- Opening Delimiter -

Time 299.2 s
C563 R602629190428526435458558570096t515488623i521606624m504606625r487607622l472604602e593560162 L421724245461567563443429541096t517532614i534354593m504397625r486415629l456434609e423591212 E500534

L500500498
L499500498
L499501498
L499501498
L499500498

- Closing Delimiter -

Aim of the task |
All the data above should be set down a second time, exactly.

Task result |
Time 299.2 s
C563 R602629190428526435458558570096t515488623i521606624m504606625r487607622l472604602e593560162 L421724245461567563443429541096t517532614i534354593m504397625r486415629l456434609e423591212 E500534

L500500498
L499500498
L499501498
L499501498
L499500498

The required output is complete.